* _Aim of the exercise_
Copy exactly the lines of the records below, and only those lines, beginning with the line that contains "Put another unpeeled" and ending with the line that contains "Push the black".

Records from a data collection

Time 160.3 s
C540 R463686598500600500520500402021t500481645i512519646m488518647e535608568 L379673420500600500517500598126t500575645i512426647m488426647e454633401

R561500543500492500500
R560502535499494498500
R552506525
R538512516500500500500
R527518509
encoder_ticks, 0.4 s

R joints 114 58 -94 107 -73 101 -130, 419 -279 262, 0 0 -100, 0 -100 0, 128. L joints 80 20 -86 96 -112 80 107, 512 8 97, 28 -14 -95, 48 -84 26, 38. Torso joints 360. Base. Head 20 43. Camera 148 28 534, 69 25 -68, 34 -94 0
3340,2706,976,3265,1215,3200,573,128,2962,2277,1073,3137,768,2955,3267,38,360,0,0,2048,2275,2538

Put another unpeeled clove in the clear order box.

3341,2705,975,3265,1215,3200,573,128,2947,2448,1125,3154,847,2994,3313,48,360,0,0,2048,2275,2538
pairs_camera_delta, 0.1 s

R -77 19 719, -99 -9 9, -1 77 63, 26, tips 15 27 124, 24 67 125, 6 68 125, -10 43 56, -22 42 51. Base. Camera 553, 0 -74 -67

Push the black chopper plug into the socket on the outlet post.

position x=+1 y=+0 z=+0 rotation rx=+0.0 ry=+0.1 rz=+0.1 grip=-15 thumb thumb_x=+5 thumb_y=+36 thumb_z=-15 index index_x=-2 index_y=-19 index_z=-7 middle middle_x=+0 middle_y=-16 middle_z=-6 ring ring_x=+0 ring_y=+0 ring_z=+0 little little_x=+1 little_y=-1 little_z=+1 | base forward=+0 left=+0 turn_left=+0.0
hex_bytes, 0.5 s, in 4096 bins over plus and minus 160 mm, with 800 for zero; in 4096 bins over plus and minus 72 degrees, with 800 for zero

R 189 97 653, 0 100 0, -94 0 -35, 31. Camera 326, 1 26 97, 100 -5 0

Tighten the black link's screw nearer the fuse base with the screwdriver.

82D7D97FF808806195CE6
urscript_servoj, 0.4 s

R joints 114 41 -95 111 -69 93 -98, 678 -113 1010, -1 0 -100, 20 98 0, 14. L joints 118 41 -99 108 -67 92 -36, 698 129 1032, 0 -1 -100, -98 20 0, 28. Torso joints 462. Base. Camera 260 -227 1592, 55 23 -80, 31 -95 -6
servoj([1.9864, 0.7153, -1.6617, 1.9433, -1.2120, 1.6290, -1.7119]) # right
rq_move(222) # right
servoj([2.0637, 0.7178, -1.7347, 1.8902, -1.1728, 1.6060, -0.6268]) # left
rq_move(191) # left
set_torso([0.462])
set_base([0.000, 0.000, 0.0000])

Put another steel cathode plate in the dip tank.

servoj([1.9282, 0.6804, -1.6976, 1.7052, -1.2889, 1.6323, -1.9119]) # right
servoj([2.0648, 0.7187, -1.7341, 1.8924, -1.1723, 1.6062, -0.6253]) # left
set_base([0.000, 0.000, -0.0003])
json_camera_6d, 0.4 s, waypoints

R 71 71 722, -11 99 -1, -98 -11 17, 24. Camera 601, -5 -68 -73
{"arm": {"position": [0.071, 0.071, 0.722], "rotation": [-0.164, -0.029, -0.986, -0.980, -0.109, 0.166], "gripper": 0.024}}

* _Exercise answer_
Put another unpeeled clove in the clear order box.

3341,2705,975,3265,1215,3200,573,128,2947,2448,1125,3154,847,2994,3313,48,360,0,0,2048,2275,2538
pairs_camera_delta, 0.1 s

R -77 19 719, -99 -9 9, -1 77 63, 26, tips 15 27 124, 24 67 125, 6 68 125, -10 43 56, -22 42 51. Base. Camera 553, 0 -74 -67

Push the black chopper plug into the socket on the outlet post.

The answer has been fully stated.